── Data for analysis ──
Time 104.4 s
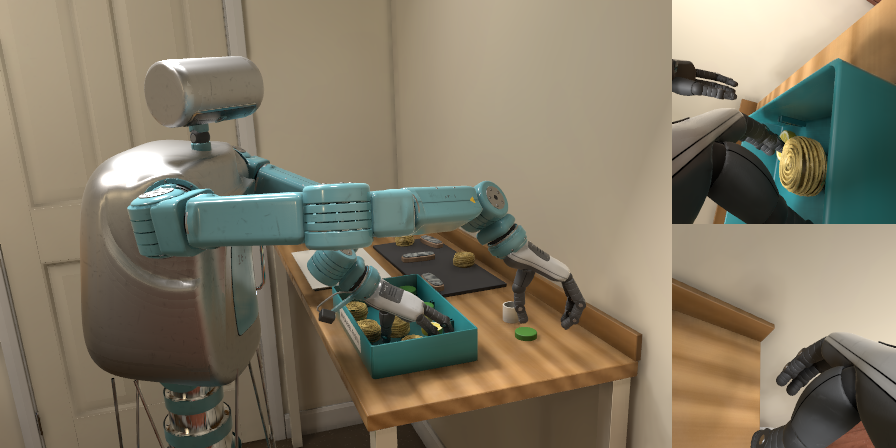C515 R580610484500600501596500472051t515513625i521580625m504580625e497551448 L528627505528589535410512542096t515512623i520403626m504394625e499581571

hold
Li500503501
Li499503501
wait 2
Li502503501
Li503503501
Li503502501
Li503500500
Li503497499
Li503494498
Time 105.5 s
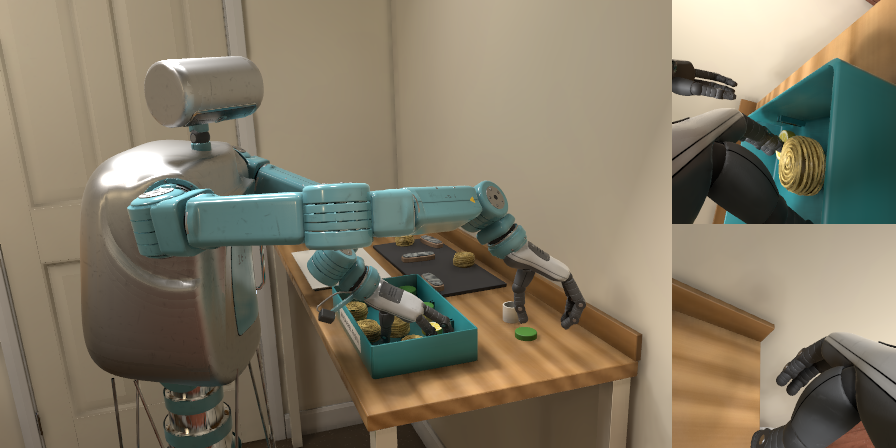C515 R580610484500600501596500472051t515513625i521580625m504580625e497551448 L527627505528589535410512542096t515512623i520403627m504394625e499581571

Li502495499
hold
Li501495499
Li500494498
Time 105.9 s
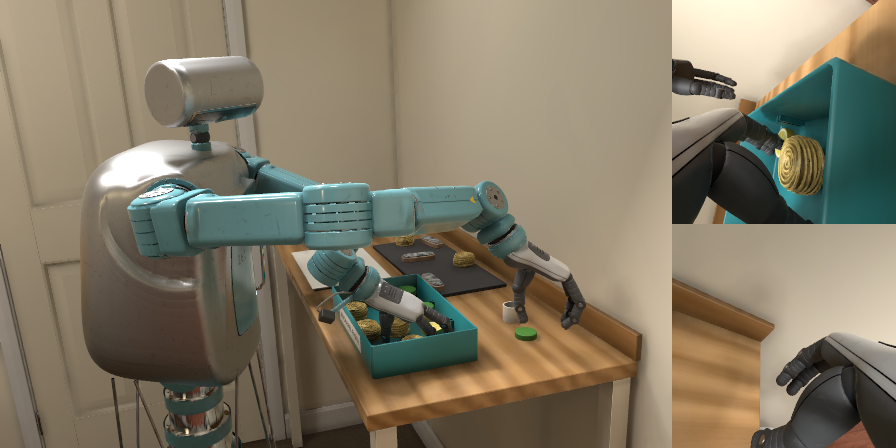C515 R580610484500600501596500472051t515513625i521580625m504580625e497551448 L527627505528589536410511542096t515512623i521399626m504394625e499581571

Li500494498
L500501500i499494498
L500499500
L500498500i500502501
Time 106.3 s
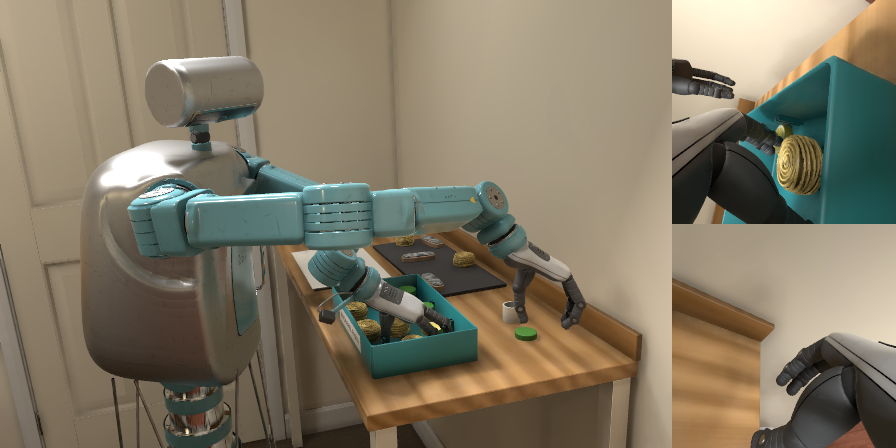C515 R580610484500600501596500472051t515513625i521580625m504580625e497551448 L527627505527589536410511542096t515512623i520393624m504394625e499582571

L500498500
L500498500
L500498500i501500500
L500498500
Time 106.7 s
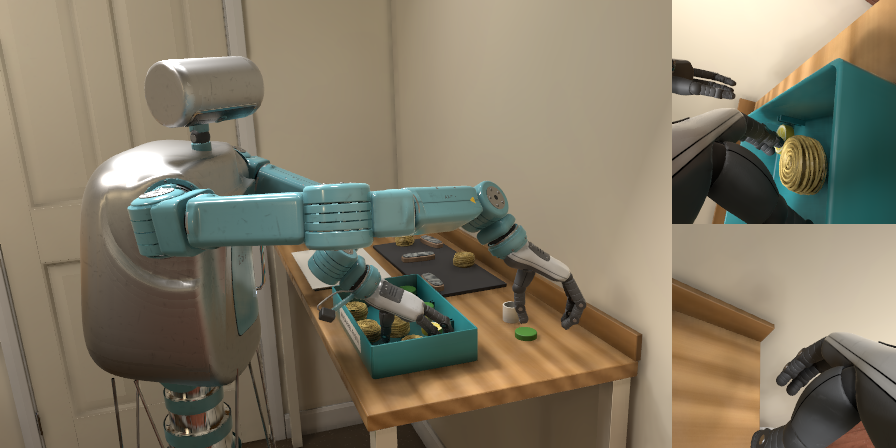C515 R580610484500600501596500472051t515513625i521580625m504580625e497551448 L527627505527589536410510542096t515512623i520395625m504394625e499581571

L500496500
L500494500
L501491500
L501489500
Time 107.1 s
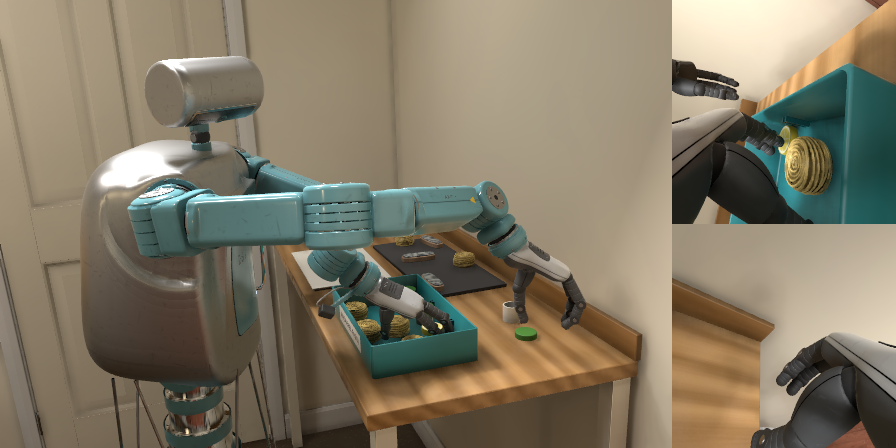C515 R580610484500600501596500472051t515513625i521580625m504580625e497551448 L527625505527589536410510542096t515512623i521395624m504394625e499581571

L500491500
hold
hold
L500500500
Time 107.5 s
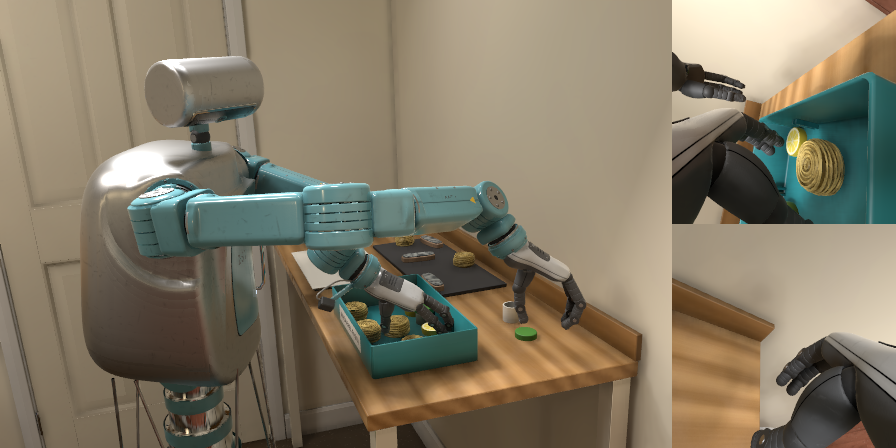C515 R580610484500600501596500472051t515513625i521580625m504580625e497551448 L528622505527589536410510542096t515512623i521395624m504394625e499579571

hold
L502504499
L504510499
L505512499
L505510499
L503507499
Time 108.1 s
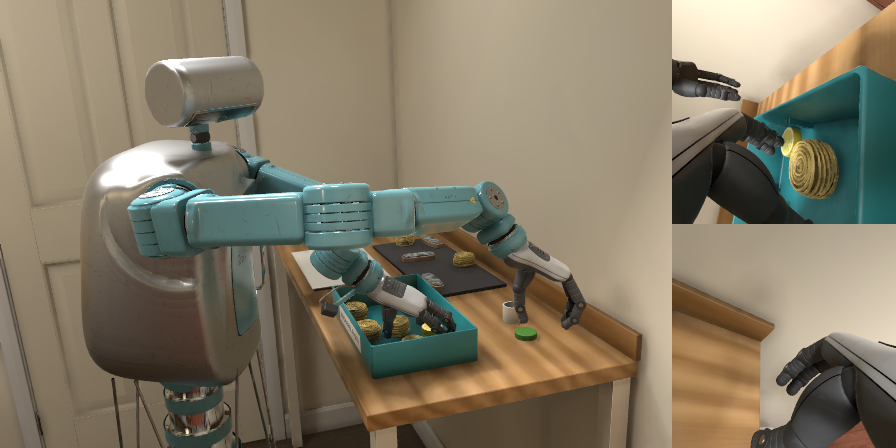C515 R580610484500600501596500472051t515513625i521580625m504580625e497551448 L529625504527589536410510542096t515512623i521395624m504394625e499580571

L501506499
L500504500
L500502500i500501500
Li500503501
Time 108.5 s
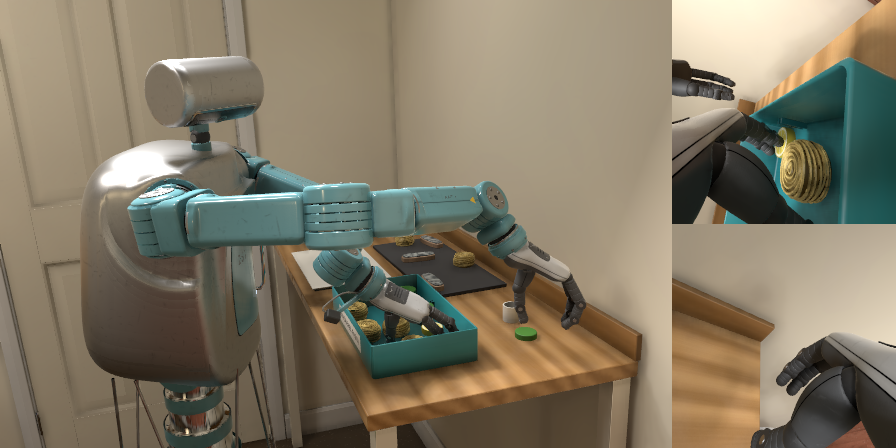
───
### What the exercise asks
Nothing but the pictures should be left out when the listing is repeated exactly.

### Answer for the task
Time 104.4 s
C515 R580610484500600501596500472051t515513625i521580625m504580625e497551448 L528627505528589535410512542096t515512623i520403626m504394625e499581571

hold
Li500503501
Li499503501
wait 2
Li502503501
Li503503501
Li503502501
Li503500500
Li503497499
Li503494498
Time 105.5 s
C515 R580610484500600501596500472051t515513625i521580625m504580625e497551448 L527627505528589535410512542096t515512623i520403627m504394625e499581571

Li502495499
hold
Li501495499
Li500494498
Time 105.9 s
C515 R580610484500600501596500472051t515513625i521580625m504580625e497551448 L527627505528589536410511542096t515512623i521399626m504394625e499581571

Li500494498
L500501500i499494498
L500499500
L500498500i500502501
Time 106.3 s
C515 R580610484500600501596500472051t515513625i521580625m504580625e497551448 L527627505527589536410511542096t515512623i520393624m504394625e499582571

L500498500
L500498500
L500498500i501500500
L500498500
Time 106.7 s
C515 R580610484500600501596500472051t515513625i521580625m504580625e497551448 L527627505527589536410510542096t515512623i520395625m504394625e499581571

L500496500
L500494500
L501491500
L501489500
Time 107.1 s
C515 R580610484500600501596500472051t515513625i521580625m504580625e497551448 L527625505527589536410510542096t515512623i521395624m504394625e499581571

L500491500
hold
hold
L500500500
Time 107.5 s
C515 R580610484500600501596500472051t515513625i521580625m504580625e497551448 L528622505527589536410510542096t515512623i521395624m504394625e499579571

hold
L502504499
L504510499
L505512499
L505510499
L503507499
Time 108.1 s
C515 R580610484500600501596500472051t515513625i521580625m504580625e497551448 L529625504527589536410510542096t515512623i521395624m504394625e499580571

L501506499
L500504500
L500502500i500501500
Li500503501
Time 108.5 s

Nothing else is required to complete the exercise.